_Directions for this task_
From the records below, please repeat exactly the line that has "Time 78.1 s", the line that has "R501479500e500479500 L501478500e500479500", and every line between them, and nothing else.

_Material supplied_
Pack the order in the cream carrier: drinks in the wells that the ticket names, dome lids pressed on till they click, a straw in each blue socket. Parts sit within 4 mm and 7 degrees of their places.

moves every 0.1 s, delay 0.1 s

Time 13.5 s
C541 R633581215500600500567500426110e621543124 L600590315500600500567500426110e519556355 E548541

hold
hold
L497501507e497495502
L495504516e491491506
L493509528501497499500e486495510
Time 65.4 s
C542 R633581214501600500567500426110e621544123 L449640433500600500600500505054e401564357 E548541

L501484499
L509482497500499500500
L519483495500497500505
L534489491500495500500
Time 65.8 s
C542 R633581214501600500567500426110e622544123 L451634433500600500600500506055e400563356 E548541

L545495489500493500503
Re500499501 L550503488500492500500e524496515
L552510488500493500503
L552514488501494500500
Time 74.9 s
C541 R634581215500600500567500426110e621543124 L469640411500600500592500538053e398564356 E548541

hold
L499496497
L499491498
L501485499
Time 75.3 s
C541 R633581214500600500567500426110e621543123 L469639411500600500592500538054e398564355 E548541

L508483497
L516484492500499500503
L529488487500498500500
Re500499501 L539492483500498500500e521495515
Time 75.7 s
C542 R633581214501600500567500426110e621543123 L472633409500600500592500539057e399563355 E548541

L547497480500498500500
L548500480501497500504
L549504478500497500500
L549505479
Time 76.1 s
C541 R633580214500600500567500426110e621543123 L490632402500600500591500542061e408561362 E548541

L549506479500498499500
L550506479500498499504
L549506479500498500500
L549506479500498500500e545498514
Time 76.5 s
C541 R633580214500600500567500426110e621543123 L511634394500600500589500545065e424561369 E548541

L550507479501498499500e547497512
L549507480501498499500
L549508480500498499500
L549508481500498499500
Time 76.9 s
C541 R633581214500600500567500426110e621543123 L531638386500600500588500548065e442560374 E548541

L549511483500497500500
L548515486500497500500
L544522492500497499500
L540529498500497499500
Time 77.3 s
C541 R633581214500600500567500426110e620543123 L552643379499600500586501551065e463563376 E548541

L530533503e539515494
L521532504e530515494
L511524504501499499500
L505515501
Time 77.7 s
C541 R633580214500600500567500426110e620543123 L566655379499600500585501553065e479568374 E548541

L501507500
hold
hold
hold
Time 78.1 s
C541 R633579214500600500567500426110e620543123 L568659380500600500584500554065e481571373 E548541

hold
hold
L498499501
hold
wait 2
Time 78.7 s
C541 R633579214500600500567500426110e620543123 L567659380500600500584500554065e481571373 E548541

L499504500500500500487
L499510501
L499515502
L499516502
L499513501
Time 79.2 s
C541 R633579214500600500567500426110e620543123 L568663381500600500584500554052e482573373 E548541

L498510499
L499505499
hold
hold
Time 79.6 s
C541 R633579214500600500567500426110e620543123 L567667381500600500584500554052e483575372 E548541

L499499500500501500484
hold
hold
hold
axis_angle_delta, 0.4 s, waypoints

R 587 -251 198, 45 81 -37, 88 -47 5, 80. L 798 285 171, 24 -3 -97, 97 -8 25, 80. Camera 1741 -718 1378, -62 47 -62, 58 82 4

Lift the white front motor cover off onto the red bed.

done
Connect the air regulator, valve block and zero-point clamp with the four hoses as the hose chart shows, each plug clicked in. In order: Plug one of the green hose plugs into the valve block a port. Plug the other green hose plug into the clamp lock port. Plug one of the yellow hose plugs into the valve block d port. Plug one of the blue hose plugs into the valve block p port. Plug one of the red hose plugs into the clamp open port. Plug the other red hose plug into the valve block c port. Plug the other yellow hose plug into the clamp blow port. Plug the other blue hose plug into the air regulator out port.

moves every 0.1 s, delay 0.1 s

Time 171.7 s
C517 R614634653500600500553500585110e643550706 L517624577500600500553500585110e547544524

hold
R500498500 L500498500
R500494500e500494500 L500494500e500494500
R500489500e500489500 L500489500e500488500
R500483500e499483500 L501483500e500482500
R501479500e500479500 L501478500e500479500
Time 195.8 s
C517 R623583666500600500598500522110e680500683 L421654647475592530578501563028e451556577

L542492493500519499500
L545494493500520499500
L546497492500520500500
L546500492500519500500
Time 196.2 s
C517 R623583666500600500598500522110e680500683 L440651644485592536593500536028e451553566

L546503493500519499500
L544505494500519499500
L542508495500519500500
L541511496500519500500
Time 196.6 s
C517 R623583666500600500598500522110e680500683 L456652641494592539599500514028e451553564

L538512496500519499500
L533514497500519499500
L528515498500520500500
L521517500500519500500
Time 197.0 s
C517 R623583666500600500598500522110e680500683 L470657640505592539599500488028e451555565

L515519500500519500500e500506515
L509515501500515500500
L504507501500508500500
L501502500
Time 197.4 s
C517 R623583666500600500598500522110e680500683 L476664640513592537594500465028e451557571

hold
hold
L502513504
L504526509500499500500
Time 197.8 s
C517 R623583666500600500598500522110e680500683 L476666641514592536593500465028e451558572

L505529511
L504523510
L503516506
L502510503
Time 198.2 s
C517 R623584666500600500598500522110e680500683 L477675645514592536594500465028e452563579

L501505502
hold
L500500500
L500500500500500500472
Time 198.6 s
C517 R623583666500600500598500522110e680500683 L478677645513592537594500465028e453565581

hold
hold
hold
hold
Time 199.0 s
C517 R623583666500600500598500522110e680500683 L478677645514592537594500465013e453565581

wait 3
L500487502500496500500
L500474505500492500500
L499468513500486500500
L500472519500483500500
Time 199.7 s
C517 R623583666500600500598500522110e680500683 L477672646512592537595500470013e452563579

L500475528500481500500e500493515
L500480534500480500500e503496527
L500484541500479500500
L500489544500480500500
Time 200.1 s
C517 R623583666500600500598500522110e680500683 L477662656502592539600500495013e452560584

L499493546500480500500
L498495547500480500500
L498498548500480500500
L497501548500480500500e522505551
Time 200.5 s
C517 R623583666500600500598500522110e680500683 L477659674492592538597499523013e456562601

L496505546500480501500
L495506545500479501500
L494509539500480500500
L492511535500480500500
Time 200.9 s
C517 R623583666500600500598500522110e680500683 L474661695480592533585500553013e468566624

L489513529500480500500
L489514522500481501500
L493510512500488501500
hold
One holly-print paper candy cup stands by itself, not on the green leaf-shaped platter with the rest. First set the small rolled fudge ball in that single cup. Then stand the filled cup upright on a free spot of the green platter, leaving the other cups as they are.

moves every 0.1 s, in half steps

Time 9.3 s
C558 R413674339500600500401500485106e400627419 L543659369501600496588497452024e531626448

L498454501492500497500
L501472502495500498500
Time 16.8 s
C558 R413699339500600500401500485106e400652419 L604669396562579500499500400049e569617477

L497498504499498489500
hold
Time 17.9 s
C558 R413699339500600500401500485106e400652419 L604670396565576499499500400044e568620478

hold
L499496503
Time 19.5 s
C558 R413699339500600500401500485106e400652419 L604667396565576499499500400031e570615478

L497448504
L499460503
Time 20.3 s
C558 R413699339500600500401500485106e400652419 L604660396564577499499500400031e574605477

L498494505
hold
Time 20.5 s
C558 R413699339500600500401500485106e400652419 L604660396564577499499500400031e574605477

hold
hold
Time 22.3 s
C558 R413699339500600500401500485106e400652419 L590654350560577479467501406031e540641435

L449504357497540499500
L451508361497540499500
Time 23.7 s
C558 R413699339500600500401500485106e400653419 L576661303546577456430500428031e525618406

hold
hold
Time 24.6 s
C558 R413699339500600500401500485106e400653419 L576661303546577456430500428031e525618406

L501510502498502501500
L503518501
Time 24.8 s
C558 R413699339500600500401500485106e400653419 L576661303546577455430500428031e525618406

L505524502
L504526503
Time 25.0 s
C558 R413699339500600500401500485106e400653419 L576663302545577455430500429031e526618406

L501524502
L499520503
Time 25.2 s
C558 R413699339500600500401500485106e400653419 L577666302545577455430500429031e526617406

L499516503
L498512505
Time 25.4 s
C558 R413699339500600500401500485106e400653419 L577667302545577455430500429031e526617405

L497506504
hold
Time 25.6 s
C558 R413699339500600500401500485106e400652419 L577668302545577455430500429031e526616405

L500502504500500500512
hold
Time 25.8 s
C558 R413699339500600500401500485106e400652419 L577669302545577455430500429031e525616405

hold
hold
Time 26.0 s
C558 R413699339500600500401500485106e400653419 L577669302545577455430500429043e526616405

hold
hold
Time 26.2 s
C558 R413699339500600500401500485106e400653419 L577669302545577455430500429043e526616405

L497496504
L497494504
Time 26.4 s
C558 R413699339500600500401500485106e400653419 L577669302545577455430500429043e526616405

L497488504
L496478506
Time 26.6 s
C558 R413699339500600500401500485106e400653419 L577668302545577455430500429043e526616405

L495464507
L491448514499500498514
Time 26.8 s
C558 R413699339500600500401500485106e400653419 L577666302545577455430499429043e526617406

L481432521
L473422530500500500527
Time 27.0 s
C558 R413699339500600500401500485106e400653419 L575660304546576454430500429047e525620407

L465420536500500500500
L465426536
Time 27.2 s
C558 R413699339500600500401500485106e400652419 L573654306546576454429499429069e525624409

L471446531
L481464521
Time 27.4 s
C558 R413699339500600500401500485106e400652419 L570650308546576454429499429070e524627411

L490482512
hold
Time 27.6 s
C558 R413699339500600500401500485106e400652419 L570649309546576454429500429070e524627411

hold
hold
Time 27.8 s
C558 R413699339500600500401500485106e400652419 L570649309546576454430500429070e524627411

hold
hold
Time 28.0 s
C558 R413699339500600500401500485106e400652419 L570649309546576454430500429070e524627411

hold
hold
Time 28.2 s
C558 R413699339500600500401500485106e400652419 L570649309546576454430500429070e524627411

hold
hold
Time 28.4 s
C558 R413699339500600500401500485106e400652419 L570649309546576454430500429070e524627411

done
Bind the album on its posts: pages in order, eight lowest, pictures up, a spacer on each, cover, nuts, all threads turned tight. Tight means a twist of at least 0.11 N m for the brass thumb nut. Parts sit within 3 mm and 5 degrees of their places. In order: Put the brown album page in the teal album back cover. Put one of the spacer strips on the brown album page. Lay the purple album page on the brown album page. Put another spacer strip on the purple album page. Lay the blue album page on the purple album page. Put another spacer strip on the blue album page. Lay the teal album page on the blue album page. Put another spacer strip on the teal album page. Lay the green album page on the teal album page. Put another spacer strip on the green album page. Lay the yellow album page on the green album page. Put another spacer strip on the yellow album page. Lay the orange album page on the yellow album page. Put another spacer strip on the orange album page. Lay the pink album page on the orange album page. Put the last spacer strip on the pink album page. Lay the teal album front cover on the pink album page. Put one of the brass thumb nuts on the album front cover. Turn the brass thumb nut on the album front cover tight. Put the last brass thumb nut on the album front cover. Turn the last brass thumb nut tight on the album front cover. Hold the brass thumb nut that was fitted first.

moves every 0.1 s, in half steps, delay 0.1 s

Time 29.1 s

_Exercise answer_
Time 78.1 s
C541 R633579214500600500567500426110e620543123 L568659380500600500584500554065e481571373 E548541

hold
hold
L498499501
hold
wait 2
Time 78.7 s
C541 R633579214500600500567500426110e620543123 L567659380500600500584500554065e481571373 E548541

L499504500500500500487
L499510501
L499515502
L499516502
L499513501
Time 79.2 s
C541 R633579214500600500567500426110e620543123 L568663381500600500584500554052e482573373 E548541

L498510499
L499505499
hold
hold
Time 79.6 s
C541 R633579214500600500567500426110e620543123 L567667381500600500584500554052e483575372 E548541

L499499500500501500484
hold
hold
hold
axis_angle_delta, 0.4 s, waypoints

R 587 -251 198, 45 81 -37, 88 -47 5, 80. L 798 285 171, 24 -3 -97, 97 -8 25, 80. Camera 1741 -718 1378, -62 47 -62, 58 82 4

Lift the white front motor cover off onto the red bed.

done
Connect the air regulator, valve block and zero-point clamp with the four hoses as the hose chart shows, each plug clicked in. In order: Plug one of the green hose plugs into the valve block a port. Plug the other green hose plug into the clamp lock port. Plug one of the yellow hose plugs into the valve block d port. Plug one of the blue hose plugs into the valve block p port. Plug one of the red hose plugs into the clamp open port. Plug the other red hose plug into the valve block c port. Plug the other yellow hose plug into the clamp blow port. Plug the other blue hose plug into the air regulator out port.

moves every 0.1 s, delay 0.1 s

Time 171.7 s
C517 R614634653500600500553500585110e643550706 L517624577500600500553500585110e547544524

hold
R500498500 L500498500
R500494500e500494500 L500494500e500494500
R500489500e500489500 L500489500e500488500
R500483500e499483500 L501483500e500482500
R501479500e500479500 L501478500e500479500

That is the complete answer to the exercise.